PERVOL has successfully established a new type of volatile sampling system that couples a robotic system to a custom airflow system and a proton transfer reaction mass spectrometer (PTR-MS). This system is capable of recording volatile fingerprints of over 100 different volatile sources with a temporal resolution below 30 minutes, thus setting a new standard in the field of plant volatile research and leading to a patent filed by an involved SME.
PERVOL has also successfully uncovered how maize plants integrate two volatile cues with complementary information value, indole and hexenyl acetate, into strong defense responses an enhanced resistance against chewing herbivores. Further, using transgenic rice plants impaired in early defense signaling, PERVOL demonstrated that indole-induced herbivore resistance is due to its enhancing effects on early defense signaling, resulting in higher jasmonate production upon attack. PERVOL furthermore identified the map kinase MPK3 to be essential for indole-mediated resistance priming. Thus, this work identifies early signaling components that are required for the perception of herbivory-induced volatiles in plants. These findings have been published in peer reviewed journals. PERVOL has also uncovered a series of novel candidate genes with unknown function that are likely involved in plant volatile perception, to be investigated further in the future.

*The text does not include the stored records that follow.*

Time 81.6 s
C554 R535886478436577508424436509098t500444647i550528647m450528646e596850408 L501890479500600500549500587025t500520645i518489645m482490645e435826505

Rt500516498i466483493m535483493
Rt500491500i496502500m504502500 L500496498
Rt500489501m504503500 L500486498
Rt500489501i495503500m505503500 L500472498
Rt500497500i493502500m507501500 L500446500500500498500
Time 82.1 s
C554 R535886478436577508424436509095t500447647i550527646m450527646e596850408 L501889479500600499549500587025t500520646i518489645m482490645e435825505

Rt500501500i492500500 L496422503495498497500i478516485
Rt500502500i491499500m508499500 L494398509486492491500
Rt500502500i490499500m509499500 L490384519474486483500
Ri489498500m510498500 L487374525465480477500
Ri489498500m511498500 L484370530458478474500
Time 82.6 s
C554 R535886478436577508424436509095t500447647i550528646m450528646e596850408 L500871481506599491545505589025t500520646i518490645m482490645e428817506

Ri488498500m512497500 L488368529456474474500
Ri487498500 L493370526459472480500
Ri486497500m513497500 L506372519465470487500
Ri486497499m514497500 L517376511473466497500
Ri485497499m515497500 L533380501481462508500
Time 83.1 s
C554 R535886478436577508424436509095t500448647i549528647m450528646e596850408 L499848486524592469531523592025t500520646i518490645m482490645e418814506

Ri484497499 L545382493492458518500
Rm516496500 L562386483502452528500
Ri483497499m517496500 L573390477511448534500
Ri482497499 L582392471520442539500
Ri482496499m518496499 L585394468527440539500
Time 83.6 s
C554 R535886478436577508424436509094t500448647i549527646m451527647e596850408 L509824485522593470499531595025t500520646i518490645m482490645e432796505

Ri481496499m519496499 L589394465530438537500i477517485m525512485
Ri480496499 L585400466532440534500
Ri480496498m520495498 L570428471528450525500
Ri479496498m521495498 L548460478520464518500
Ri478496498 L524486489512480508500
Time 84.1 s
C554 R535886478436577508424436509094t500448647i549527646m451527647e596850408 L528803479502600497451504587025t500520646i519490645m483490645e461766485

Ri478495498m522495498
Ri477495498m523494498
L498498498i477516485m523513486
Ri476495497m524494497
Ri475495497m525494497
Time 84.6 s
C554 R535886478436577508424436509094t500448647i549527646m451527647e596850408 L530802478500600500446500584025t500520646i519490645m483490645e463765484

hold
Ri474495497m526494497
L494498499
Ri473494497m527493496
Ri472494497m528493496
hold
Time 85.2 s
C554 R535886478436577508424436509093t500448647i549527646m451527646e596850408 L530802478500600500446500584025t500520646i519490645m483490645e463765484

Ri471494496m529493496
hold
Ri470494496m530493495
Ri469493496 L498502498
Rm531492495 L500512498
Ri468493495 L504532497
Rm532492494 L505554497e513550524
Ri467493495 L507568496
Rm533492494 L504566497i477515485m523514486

PERVOL has made significant advances in understanding the potential and biological impact of plant volatile signaling. It uncovered that indole not only reprograms plant immunity, but also herbivory immunity and defense, a novel phenomenon which was then demonstrated to shape tritrophic interactions. This finding has been published in the peer reviewed literature. Further experiments revealed potentially important spatiotemporal perception patterns and drought-related interactions, both of which will be investigated in depth in follow-up experiments.